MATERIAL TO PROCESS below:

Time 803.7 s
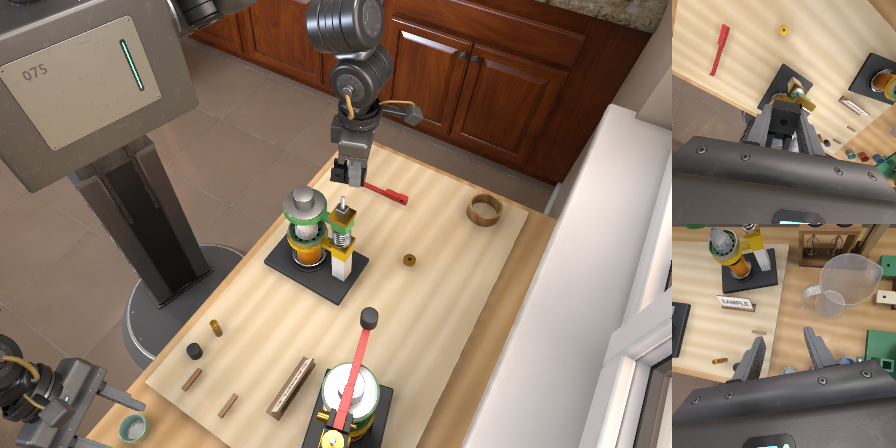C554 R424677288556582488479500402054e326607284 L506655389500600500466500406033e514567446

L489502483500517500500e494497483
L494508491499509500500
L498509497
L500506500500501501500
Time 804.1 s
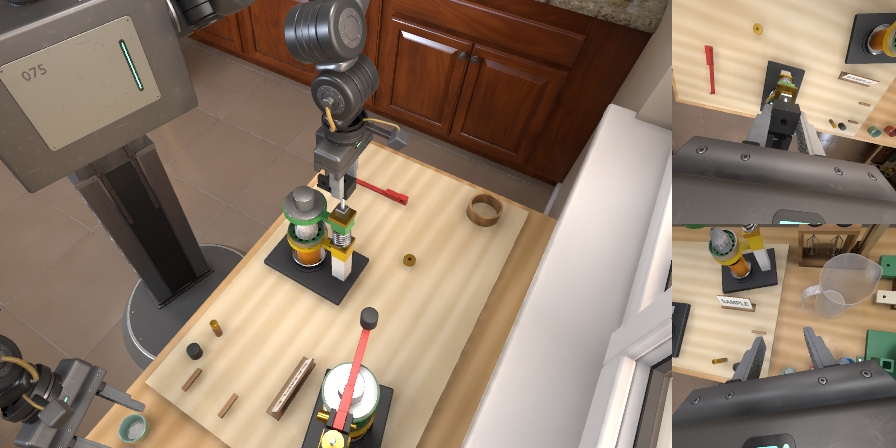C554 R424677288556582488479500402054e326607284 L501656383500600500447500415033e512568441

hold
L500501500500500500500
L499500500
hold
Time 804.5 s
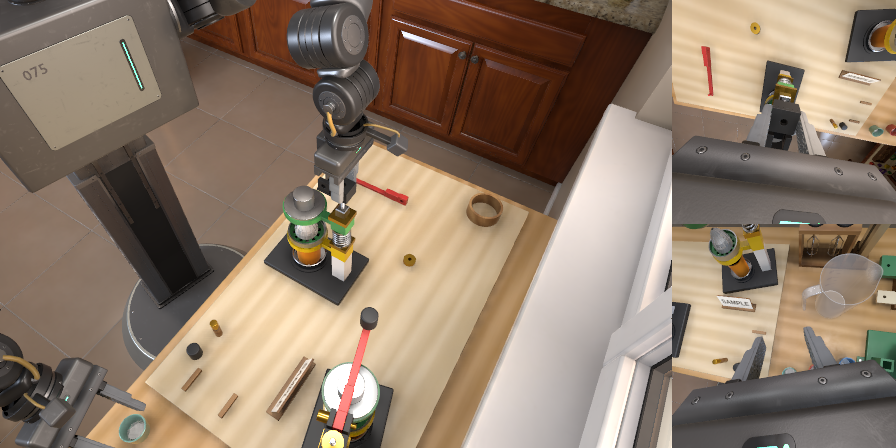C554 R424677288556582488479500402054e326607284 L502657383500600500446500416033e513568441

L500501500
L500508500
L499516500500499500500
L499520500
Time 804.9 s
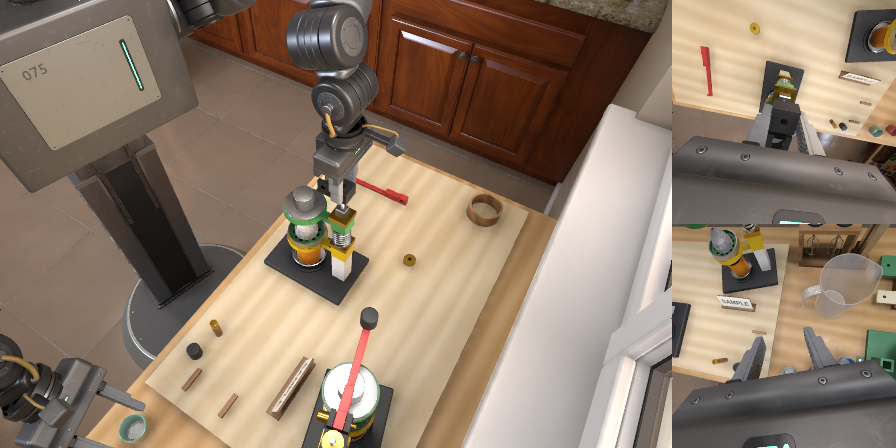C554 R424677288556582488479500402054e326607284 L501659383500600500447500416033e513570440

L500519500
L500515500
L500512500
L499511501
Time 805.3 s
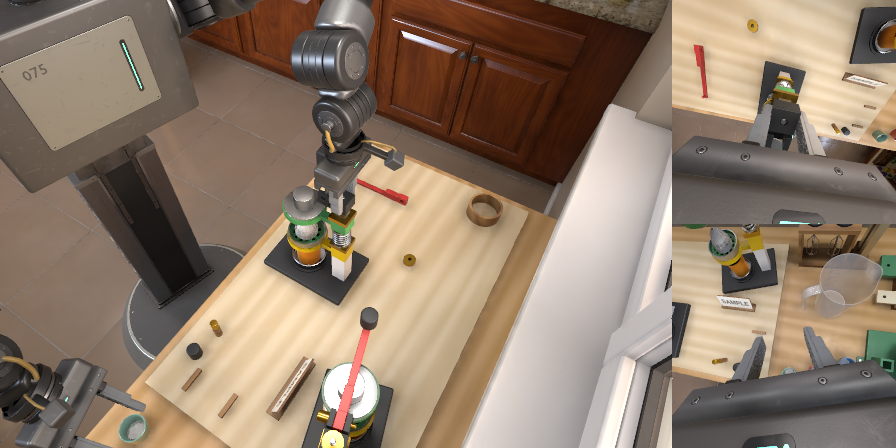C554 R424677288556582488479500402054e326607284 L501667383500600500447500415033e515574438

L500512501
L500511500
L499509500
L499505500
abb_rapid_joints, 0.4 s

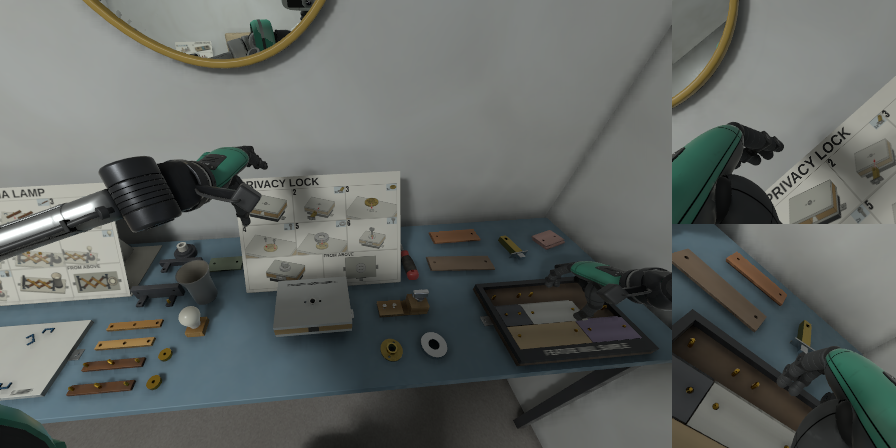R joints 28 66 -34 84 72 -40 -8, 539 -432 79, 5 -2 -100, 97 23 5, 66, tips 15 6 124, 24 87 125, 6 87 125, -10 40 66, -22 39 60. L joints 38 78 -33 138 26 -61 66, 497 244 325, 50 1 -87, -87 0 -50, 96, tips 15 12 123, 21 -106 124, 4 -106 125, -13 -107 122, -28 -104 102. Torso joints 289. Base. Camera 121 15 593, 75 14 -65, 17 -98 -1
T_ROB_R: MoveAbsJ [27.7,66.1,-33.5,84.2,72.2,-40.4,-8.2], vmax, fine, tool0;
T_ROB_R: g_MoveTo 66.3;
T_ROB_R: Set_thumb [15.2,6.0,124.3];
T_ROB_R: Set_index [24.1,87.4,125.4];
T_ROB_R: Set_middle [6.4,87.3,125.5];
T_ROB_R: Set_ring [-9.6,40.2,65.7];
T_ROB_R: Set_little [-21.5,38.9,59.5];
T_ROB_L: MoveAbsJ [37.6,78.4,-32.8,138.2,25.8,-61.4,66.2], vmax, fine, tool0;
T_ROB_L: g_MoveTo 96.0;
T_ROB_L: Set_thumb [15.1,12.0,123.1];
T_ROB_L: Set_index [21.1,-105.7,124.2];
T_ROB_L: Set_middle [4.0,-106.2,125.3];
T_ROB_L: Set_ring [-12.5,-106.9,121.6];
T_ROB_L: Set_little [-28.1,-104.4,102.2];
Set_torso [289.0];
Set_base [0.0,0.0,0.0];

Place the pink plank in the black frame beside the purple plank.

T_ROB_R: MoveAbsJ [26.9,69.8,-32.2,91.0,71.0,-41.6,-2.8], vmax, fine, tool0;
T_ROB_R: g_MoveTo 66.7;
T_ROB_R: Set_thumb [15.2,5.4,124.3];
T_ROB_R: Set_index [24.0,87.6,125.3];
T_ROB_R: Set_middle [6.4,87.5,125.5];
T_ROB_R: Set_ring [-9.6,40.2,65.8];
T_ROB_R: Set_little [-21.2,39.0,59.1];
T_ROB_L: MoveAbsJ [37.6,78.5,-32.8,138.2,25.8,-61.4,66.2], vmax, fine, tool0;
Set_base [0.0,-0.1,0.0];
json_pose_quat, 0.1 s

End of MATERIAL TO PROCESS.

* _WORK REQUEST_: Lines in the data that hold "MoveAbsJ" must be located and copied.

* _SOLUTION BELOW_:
T_ROB_R: MoveAbsJ [27.7,66.1,-33.5,84.2,72.2,-40.4,-8.2], vmax, fine, tool0;
T_ROB_L: MoveAbsJ [37.6,78.4,-32.8,138.2,25.8,-61.4,66.2], vmax, fine, tool0;
T_ROB_R: MoveAbsJ [26.9,69.8,-32.2,91.0,71.0,-41.6,-2.8], vmax, fine, tool0;
T_ROB_L: MoveAbsJ [37.6,78.5,-32.8,138.2,25.8,-61.4,66.2], vmax, fine, tool0;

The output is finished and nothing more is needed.